Pakiet Weissach zawiera między innymi: karbonowy dach i maskę z bezbarwnym lakierem, kute magnezowe felgi, czerwone pasy sześciopunktowe, skręcaną klatkę bezpieczeństwa z tytanu i stabilizatory oraz łączniki z karbonu.
Pakie Weissach, czyli 30 kg mniej za jedyne 153 030 zł!
Prędkościomierz 911 GT2 RS wyskalowano do 400 km/h, realnie można rozpędzić się do 340 km/h!

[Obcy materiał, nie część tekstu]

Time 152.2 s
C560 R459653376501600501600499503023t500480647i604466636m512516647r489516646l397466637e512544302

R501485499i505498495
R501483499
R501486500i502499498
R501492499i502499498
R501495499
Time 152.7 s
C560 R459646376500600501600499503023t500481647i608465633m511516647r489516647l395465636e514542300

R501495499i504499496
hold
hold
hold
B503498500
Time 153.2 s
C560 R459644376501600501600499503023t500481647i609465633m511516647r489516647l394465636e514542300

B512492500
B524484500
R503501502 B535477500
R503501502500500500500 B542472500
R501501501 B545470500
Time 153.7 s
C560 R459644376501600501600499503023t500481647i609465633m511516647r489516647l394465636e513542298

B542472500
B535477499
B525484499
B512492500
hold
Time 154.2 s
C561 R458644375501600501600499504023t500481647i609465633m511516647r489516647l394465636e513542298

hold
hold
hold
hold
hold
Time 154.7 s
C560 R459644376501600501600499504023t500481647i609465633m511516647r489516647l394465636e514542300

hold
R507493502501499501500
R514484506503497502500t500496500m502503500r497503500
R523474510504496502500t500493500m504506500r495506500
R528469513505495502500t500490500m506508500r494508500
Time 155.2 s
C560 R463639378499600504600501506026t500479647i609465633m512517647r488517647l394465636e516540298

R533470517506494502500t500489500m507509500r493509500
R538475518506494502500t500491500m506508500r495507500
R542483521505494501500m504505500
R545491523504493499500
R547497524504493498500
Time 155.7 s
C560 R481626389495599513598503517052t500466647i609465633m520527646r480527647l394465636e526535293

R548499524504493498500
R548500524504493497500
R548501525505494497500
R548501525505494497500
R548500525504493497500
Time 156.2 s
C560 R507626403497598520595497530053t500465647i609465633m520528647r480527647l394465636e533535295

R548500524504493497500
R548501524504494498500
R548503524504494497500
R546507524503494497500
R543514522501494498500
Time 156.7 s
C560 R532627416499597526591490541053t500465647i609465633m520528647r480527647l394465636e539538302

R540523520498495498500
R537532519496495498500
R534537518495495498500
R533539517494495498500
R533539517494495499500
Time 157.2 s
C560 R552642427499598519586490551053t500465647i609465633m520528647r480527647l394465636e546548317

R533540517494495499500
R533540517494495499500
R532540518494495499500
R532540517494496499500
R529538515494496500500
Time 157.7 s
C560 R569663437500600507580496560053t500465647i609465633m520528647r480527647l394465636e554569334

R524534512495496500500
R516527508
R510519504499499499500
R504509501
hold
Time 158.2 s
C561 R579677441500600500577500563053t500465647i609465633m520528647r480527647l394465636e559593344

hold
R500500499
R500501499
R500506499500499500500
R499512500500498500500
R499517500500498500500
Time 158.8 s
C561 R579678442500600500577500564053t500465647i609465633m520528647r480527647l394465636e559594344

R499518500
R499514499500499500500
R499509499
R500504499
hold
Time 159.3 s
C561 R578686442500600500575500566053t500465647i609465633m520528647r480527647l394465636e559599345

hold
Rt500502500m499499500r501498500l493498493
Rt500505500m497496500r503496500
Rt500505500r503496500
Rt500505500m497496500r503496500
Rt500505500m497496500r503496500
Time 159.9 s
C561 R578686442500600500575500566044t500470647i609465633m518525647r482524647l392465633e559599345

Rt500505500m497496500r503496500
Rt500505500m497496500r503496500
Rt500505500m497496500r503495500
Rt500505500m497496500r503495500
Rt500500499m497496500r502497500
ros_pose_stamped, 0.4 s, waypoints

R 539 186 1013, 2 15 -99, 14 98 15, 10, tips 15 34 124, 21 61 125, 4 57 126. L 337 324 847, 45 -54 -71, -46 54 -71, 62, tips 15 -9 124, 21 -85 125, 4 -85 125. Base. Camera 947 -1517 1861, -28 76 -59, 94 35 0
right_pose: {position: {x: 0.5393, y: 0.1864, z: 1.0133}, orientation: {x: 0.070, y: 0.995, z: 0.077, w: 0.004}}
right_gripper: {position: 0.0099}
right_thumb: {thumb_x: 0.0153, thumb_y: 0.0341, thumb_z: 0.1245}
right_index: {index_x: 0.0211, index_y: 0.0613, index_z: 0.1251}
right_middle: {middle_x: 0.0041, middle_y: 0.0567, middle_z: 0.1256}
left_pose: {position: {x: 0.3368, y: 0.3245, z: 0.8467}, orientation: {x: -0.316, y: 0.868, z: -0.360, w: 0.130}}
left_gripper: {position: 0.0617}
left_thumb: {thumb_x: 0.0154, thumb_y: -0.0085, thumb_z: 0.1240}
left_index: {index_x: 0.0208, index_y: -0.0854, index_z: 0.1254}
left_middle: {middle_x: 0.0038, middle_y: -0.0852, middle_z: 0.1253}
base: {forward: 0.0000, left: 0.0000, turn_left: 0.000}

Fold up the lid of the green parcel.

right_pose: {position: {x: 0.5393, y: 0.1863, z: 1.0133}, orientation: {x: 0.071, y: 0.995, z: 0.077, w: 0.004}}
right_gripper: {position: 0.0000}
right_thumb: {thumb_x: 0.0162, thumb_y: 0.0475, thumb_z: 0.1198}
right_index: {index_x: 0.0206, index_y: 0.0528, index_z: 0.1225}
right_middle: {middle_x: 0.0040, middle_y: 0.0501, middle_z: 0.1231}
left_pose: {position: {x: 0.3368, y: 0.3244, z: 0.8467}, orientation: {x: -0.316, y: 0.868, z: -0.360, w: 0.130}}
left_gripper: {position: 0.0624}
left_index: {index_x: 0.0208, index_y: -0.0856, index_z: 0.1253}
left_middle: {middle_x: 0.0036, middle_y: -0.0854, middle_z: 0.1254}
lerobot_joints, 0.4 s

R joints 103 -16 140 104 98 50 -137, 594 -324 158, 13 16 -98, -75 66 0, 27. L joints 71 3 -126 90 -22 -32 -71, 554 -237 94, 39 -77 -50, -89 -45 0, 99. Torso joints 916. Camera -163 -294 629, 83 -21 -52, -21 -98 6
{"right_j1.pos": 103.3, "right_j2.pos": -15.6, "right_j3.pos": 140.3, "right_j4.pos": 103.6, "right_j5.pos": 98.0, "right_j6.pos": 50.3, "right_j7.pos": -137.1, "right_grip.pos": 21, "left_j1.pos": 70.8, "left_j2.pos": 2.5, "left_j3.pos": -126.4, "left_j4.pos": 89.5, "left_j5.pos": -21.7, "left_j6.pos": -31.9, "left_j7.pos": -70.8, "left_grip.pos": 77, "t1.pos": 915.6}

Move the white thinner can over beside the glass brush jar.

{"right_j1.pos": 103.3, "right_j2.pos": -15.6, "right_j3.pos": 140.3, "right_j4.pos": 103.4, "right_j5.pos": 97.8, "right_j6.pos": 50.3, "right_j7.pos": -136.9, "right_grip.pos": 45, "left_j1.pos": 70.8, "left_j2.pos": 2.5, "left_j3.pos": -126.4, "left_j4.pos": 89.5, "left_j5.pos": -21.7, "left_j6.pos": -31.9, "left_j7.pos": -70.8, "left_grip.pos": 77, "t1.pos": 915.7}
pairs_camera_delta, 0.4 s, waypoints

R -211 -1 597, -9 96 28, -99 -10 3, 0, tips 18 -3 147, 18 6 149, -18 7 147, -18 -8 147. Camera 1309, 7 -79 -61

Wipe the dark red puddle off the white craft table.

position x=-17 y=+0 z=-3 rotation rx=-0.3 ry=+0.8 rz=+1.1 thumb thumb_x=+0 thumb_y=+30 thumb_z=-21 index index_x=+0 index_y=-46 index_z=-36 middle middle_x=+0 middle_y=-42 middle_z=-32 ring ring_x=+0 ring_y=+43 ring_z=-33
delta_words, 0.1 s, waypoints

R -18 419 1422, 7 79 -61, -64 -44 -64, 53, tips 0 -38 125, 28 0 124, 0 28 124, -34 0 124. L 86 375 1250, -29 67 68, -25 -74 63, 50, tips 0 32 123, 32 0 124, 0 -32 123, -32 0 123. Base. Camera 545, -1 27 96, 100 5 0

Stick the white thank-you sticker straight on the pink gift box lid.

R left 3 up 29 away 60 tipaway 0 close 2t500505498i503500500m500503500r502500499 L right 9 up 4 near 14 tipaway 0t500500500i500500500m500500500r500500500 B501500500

Trzeba dolewać wody do natryskowego układu chłodzenia intercoolerów.
Pełen ogień: pójście bokiem jest możliwe, ale Corvette tego za bardzo nie lubi.
Z pełnych rur (zewnętrzne z klapkami) wydobywa się autentyczny dźwięk „V8-ki”.